目的：自然语言处理（NLP）可以从自由文本中识别炎症性肠病（IBD）患者队列。然而，有限的代码、模型和数据集共享继续阻碍着进展。本研究的目的是评估用于识别IBD队列的多个开源NLP模型，报告文件到患者级别的分类，同时探索可解释性、通用性、公平性和成本。方法：对15种算法进行评估，涵盖了50多年来NLP发展的所有类型。基于规则的（正则表达式，带否定的空间）和基于向量的（词袋（BoW），术语频率逆文档频率（TF IDF），单词-2向量），到转换器：(两个基于句子的sBERT模型，三个来自转换器（BERT）模型的双向编码器表示（蒸馏器，BioclinicalBERT, RoBERTa）和五个大型语言模型（llm）：（mistral - instruction -v0.3- 7b, M42-Health/Llama-v3-8B, Deepseek-R1-Distill-Qwen-v2.5-32B， Qwen-v3-32B和Deepseek-R1-Distill-Llama-v3-70B）。基于完全混淆矩阵、时间/环境成本、公平性和可解释性对模型进行比较评估。结果：共评价了9311份标签文件。精调后的DistilBERT_IBD模型整体性能最佳（微F1值为93.54%），其次是sBERT-Base模型（微F1值为93.05%）；然而，特异性是两个问题：（67.80-64.41%）。llm表现良好，考虑到他们从未见过训练数据（微F1: 86.47-92.20%），但速度相对较慢（18-300小时）且成本较高。偏差是所有有效模型类型的重要问题。结论：NLP在过去的50年里取得了显著的进步。法学硕士似乎有可能解决将来从临床免费文本来源中重新识别IBD患者的问题。一旦成本、性能和偏差问题得到解决，它们和它们的后继者很可能成为临床数据仓库数据检索的主要方法。

本文章由计算机程序翻译，如有差异，请以英文原文为准。

查看原文本刊更多论文

Robust comparative evaluation of 15 natural language processing algorithms to positively identify patients with inflammatory bowel disease from secondary care records.

Objective: Natural language processing (NLP) can identify cohorts of patients with inflammatory bowel disease (IBD) from free text. However, limited sharing of code, models, and data sets continues to hinder progress. The aim of this study was to evaluate multiple open-source NLP models for identifying IBD cohorts, reporting on document-to-patient-level classification, while exploring explainability, generalisability, fairness and cost.

Methods: 15 algorithms were assessed, covering all types of NLP spanning over 50 years of NLP development. Rule-based (regular expressions, spaCy with negation), and vector-based (bag-of-words (BoW), term frequency inverse document frequency (TF IDF), word-2-vector), to transformers: (two sentence-based sBERT models, three bidirectional encoder representations from transformers (BERT) models (distilBERT, BioclinicalBERT, RoBERTa), and five large language models (LLMs): (Mistral-Instruct-v0.3-7B, M42-Health/Llama-v3-8B, Deepseek-R1-Distill-Qwen-v2.5-32B, Qwen-v3-32B, and Deepseek-R1-Distill-Llama-v3-70B). Models were comparatively evaluated based on full confusion matrices, time/environmental costs, fairness, and explainability.

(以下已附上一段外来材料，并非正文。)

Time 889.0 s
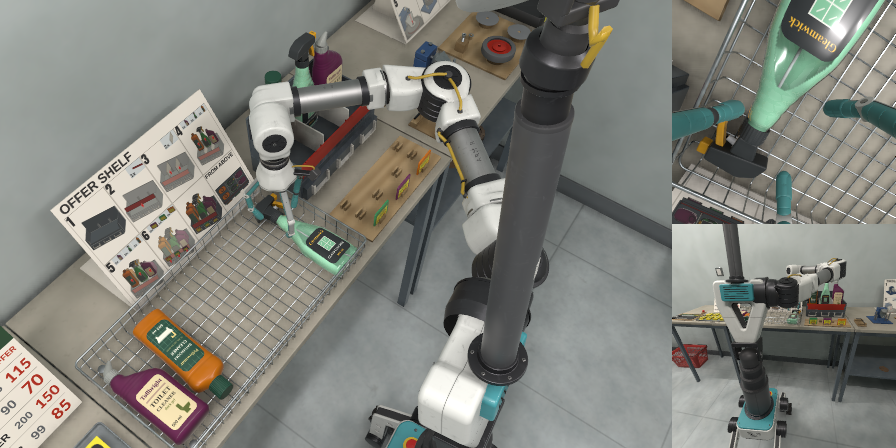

Results: A total of 9311 labelled documents were evaluated. The fine-tuned DistilBERT_IBD model achieved the best performance overall (micro F1: 93.54%), followed by sBERT-Base (micro F1: 93.05%); however, specificity was an issue for both: (67.80-64.41%) respectively. LLMs performed well, given that they had never seen the training data (micro F1: 86.47-92.20%), but were comparatively slow (18-300 hours) and expensive. Bias was a significant issue for all effective model types.

Conclusion: NLP has undergone significant advancements over the last 50 years. LLMs appear likely to solve the problem of re-identifying patients with IBD from clinical free text sources in the future. Once cost, performance and bias issues are addressed, they and their successors are likely to become the primary method of data retrieval for clinical data warehousing.

求助全文

通过发布文献求助，成功后即可免费获取论文全文。去求助

来源期刊

BMJ Open Gastroenterology GASTROENTEROLOGY & HEPATOLOGY-

CiteScore

5.90

自引率

3.20%

发文量

审稿时长

2 weeks

期刊介绍： BMJ Open Gastroenterology is an online-only, peer-reviewed, open access gastroenterology journal, dedicated to publishing high-quality medical research from all disciplines and therapeutic areas of gastroenterology. It is the open access companion journal of Gut and is co-owned by the British Society of Gastroenterology. The journal publishes all research study types, from study protocols to phase I trials to meta-analyses, including small or specialist studies. Publishing procedures are built around continuous publication, publishing research online as soon as the article is ready.